Overall, micronization at 120 °C showed the best improvement in functional properties of GBF and this makes it suitable for potential application for the manufacture of instant breakfast products, baked goods and pasta. In addition, the micronized GBF cultivars retained high RS, suggesting potential health benefits for people with diabetes and obesity. © 2023 The Authors. Journal of The Science of Food and Agriculture published by John Wiley & Sons Ltd on behalf of Society of Chemical Industry.

摘要

背景

食用绿香蕉粉(GBF)产品与降低血糖指数(GI)和降低 2 型糖尿病和肥胖风险有关。本研究的目的是研究微细化(高强度红外加热法)对南非五种 GBF 品种的分子、微观结构和体外淀粉消化率的影响。

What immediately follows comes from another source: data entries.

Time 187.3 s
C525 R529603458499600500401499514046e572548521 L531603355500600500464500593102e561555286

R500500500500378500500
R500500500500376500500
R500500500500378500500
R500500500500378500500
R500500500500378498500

GBF 在三个表面温度(90、120 和 150°C 下 30 分钟)下进行微细化,使用 Megazyme 试剂盒测定体外淀粉消化率。

结果

与对照(未微细化的 GBF)相比,五种 GBF 品种在最高温度(150°C)下微细化时,膨胀力增加了 6.00%。微细化略微降低了 GBF 品种的抗性淀粉(RS),最高可达 8.63%。FHIA-01 品种的 RS 最高(86.50%),而 Grande Naine-150°C 品种的 RS 最低(76.00%)。所有品种和所有微细化温度下,微细化和对照 GBF 均表现出相似的 X 射线衍射图谱。同样,傅里叶变换红外光谱观察到,微细化并没有改变 GBF 的功能特性。扫描电子显微镜显示,微细化后淀粉颗粒的表面形态发生了变化,这取决于温度。

结论

总体而言,在 120°C 下微细化显示出对 GBF 功能特性的最佳改善,这使其适合潜在应用于即时早餐产品、烘焙食品和面食的制造。此外,微细化的 GBF 品种保留了高 RS,这表明对糖尿病和肥胖患者具有潜在的健康益处。© 2023 作者。John Wiley & Sons Ltd 代表化学工业协会出版的《食品科学杂志》。